In the current study, another genetic polymorphism in the GRK5 gene (rs3740563; A > C) was studied in association with the development of POAF. Our results revealed that patients with AC or AA variants had a higher risk for the development of POAF despite prophylactic beta-blockers; however, this SNP had a limited role in predicting the response to beta-blockers in POAF prophylaxis. The frequency of the A-allele in Egyptians was 10% which is almost similar to Europeans (9%) but lower than the other populations. Similarly, Kertai et al. found that the risk allele “A” of rs3740563 was significantly associated with a higher risk of POAF despite perioperative beta-blocker prophylaxis. Even though the potential mechanism of action of this SNP was not studied by Kertai et al., the authors postulated that it might be mediated via DNA transcription regulation [10]. Although Li et al. did not study the effect of this SNP on the response to beta-blockers, they found that each additional copy of minor allele A in Asian patients was associated with a 1.31-fold increased risk of development of POAF in the discovery cohort (OR = 1.31; 95% CI: 1.09–1.58, p-value = 0.005) but it was replicated in the validation cohort without significance [20].

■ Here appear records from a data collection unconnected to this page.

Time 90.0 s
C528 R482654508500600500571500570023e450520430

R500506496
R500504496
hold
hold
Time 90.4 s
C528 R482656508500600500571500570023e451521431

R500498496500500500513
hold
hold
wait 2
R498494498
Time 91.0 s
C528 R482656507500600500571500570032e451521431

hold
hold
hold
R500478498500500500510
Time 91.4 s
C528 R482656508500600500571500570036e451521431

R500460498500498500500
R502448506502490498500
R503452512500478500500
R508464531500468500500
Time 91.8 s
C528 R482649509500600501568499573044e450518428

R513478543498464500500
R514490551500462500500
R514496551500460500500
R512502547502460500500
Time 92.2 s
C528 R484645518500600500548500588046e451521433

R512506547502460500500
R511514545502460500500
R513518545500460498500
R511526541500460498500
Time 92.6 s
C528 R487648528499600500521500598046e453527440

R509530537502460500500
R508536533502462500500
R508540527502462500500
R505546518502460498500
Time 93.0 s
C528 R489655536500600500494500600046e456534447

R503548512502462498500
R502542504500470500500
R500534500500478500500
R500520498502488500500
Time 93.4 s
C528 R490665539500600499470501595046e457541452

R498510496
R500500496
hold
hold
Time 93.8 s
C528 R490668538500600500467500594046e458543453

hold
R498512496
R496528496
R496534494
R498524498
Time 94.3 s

The third GRK5 SNP evaluated was rs10787959 (A > G). The frequency of the rs10787959 A-allele in Egyptians was 31% which is almost similar to Europeans (28%) but lower than the other populations. In the current study, there was no association between this SNP and POAF development in beta-blockers-users. In alignment with our study, Liu et al. could not find an association between this SNP and POAF development in the validation study that was done on Asians regardless of beta-blocker use [20]. In contrast to our results, Kertai et al. found a significant association between the A-variant of the rs10787959 SNP and POAF despite perioperative beta-blocker use [10]. The variation between these two studies could be attributed to difference in sample sizes, patient’s comorbidities, and medications administered between the studies.

It is worth mentioning that only one published study so far has studied the effect of ADRB1 rs1801253 (Arg389Gly) polymorphism on the development of POAF following cardiac surgeries. Jeff et al. found that those with the ADRB1 Gly389Gly variant had a higher incidence of POAF following cardiac surgery compared to patients with the wild homozygous genotype (Arg389Arg). In contrast, they discovered that the link between the Gly389Gly variation and the risk of postoperative AF was no longer apparent in a subgroup of patients receiving perioperative beta-blockers, demonstrating that the risk of POAF was modulated by beta-blockers [21]. Results of the current study were in agreement with the aforementioned study as we could not find an association between Arg389Gly polymorphism and POAF in patients receiving perioperative beta-blockers for POAF prophylaxis. Our data revealed that the frequency of the rs1801253 G-allele in Egyptians was 41% which is similar to Africans (43%), lower than Europeans (32%) but higher than Eastern Asians (21%), and Southern Asians (27%).

This study has some limitations. Our cohort study consisted only of Egyptians. Thus, replication of our study to include different ethnic populations is recommended. In addition, further studies will be required to identify other clinical or genetic factors that may affect the response to beta-blockers. Machine learning techniques could be applied in future studies to identify novel genetic variants giving further predictive insights.

The current study has concluded that genetic polymorphism in GRK5 gene has an impact on the response to prophylactic beta-blockers in patients undergoing CABG. The use of prophylactic beta-blockers in GRK5-Leu41 variant allele carriers who are undergoing CABG is of no benefit; hence, other prophylactic medications with different mechanistic bases could be of more benefit in this specific population.

Conclusion

The current study identified 2 major risk factors: age and GRK5 Gln41Leu polymorphism that could independently predict the response to beta-blockers used for POAF prophylaxis in Egyptian patients undergoing CABG. Since around 10% of Egyptians and 30% of Africans carry GRK5-Leu41, personalization of prophylactic therapy could positively impact the outcomes of CABG surgery.